This Saturday is the annual Berkshire Hathaway shareholders meeting, and Warren Buffett and his right-hand man Charlie Munger are set to answer investors' questions. Over the last half-century, Buffett has taken a failing textile company and turned it into a legendary conglomerate.
Using historical price data for Berkshire Hathaway class A shares from a retrospective analysis of Buffett's outsized returns and from Yahoo! Finance, we calculated how much $1,000 of Berkshire stock would be worth today if you invested that money at the end of each year of Buffett's tenure.
That $1,000 invested in 1964, when Buffett took over the company and shares cost just $19, would be worth about $13 million dollars today, based on the $249,010 price of the stock on May 3. $1,000 invested in 1990 would be worth $37,305 today.

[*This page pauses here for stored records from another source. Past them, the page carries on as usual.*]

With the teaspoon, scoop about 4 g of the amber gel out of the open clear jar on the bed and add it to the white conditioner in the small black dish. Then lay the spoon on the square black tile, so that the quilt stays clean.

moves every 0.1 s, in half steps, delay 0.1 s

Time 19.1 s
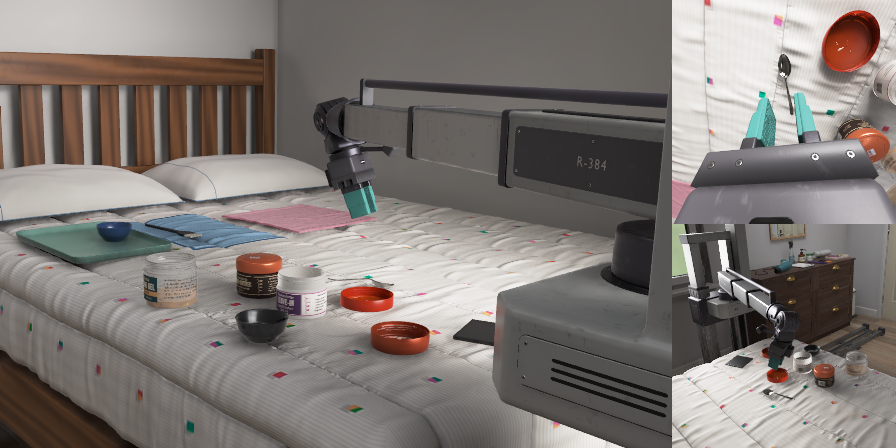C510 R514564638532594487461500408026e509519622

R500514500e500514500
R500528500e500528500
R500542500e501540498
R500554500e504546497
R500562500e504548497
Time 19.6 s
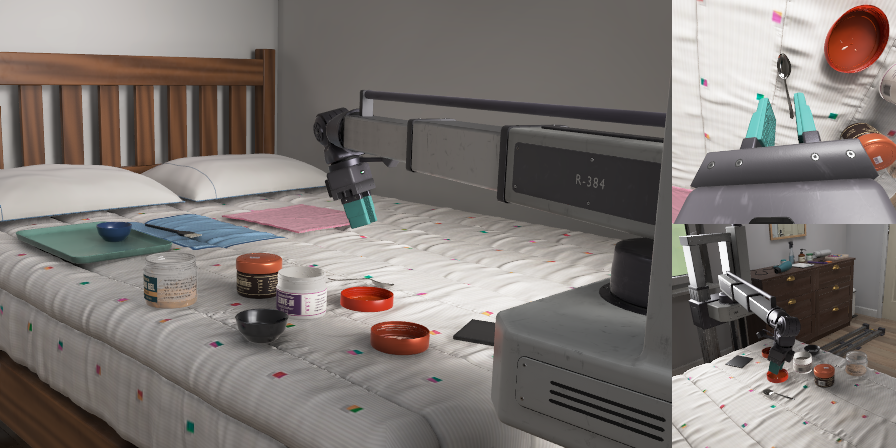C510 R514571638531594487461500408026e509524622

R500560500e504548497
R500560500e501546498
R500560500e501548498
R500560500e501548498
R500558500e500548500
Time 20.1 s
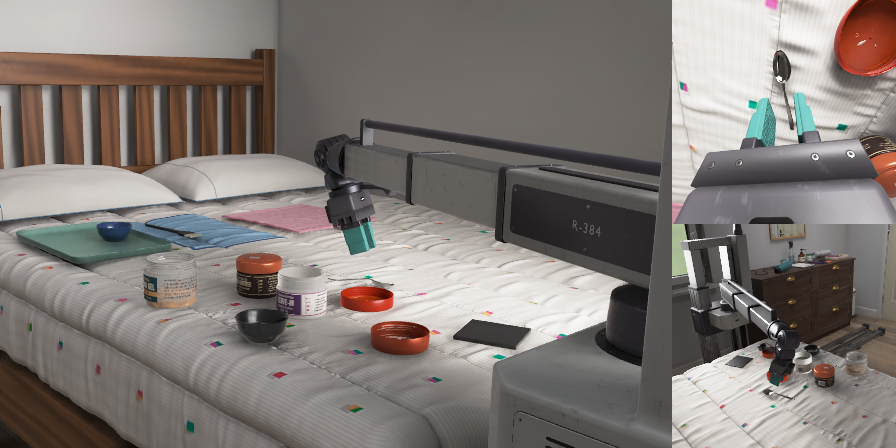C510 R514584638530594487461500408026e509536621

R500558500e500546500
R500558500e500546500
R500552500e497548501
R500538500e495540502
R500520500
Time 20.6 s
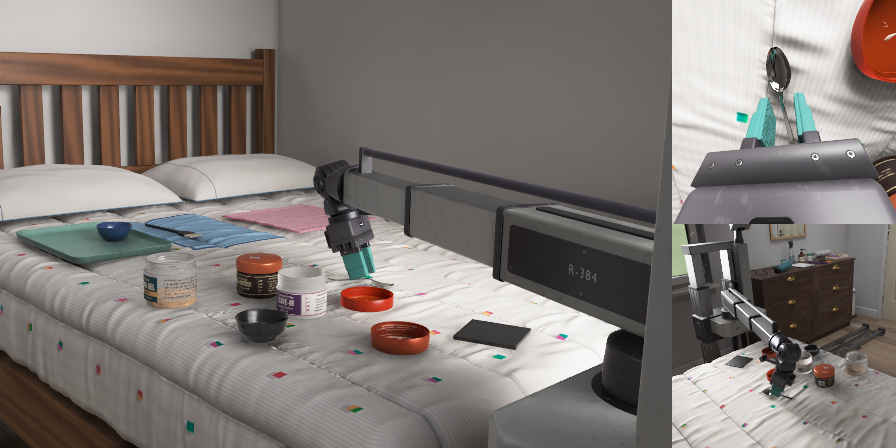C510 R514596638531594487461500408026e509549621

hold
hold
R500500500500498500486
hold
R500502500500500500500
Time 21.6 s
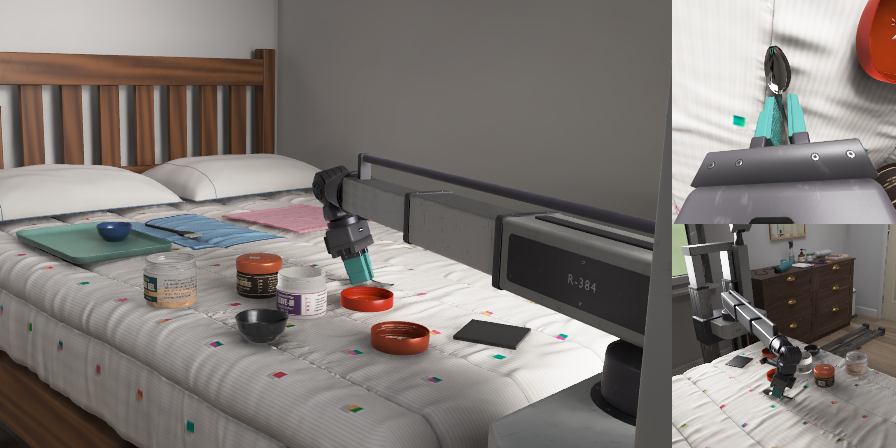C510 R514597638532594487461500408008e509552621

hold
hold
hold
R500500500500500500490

Here's a chart showing the current value of Berkshire Hathaway stock bought at different times in the last fifty years:
Business Insider/Andy Kiersz, data from Yahoo Finance and Statman and Scheid
Investing in the first couple decades of Buffett's stewardship would have lead $1,000 to grow to several million dollars by today. After about 1980 or so, those gains were much more modest, although still extremely impressive.
To get a better handle on the last thirty or so years of Berkshire Hathaway, which become hard to see on the above chart owing to the extremely large returns from earlier years, here's the same chart using a logarithmic scale, in which the vertical axis is incremented in powers of ten, making it easier to compare the large range of price returns we're looking at:
Business Insider/Andy Kiersz, data from Yahoo Finance and Statman and Scheid
We'll have full coverage of the annual meeting on Saturday.